Why the Facebook ban will be lifted within two years

Post ImageAccording to the Globe and Mail, government employees in Ontario have been banned from accessing Facebook. Kristen at Mashable points out that YouTube, online poker, and various other sites are also banned. And Mark Evans points to this story about TD Bank banning Facebook during business hours. There are undoubtedly many other major organizations that have banned access to Facebook and other social networking sites.

I think these bans are ridiculous. And Ontario Premier Dalton McGuinty makes it easy to understand why:

“I think Facebook is predominantly a social network. It has its value, but we just don’t really see how it adds value to work that you do in the workplace.”

You sir, Mr. McGuinty, are an idiot.

When you don’t understand something, the correct course of action is to learn about it. Admit you don’t know something, and then find out what it is that you don’t know!

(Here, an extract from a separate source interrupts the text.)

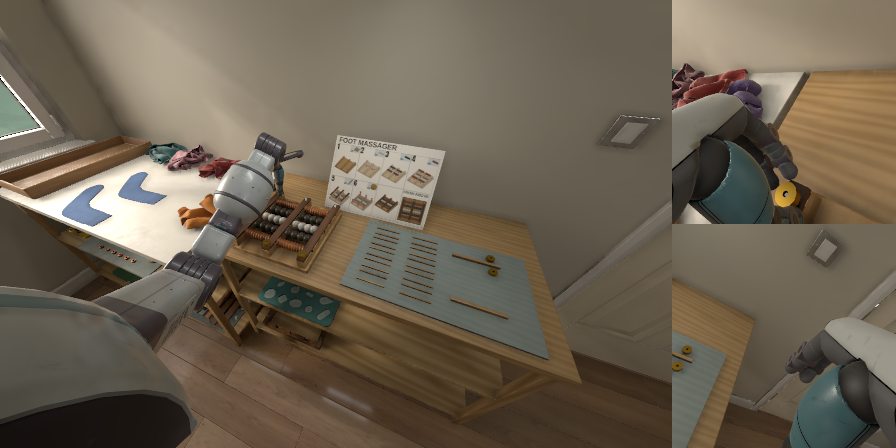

The idea that work exists only between the hours of 9 to 5, and only in your place of business, is dead. Welcome to the 21st century. Human behaviour has changed, and it’s time that the workplace caught up.

I am reminded of something Leonard Brody said yesterday (I am paraphrasing here):

People often say “oh email, instant messaging, there’s too much information, I can’t take it!” Well, you’re all liars. You thrive on more.

It’s true. Employees today can be incredibly productive, so long as their employers make it possible. Banning them from something like Facebook isn’t going to help. There are no doubt many people working for the Ontario government who are part of an older generation, one that isn’t trained to be connected all the time. Perhaps banning Facebook won’t affect them much.

The ban sets a dangerous precedent, however. The next generation of workers the government hires simply won’t stand for it. They are fundamentally different, wired to be connected 24/7. To them, Facebook is both entertainment and work. It’s a tool, not a time-waster. They’ll use it to connect with friends, and they’ll use it to connect with colleagues. Banning Facebook for these workers will definitely hinder their productivity.

Don’t be surprised to read about the Ontario government reversing this decision sometime in the next two years. I don’t think they’ll have any other choice.

Read: Mashable

8 thoughts on “Why the Facebook ban will be lifted within two years

  1. Dude, I’m with ya on that one. Currently Facebook is banned here at school, because they worry that kids will spend too much time on it. I can understand from an academic point of view why they’d ban sites like that AT SCHOOL, but the Ontario government has gone a bit too far in this case.

    I think it IS a tool, and I think that it’s important that corporations and whatnot start acknowledging that. I mean, I can talk to 17 different people at once on Facebook, while email,phone, etc only enables me to talk to one at time.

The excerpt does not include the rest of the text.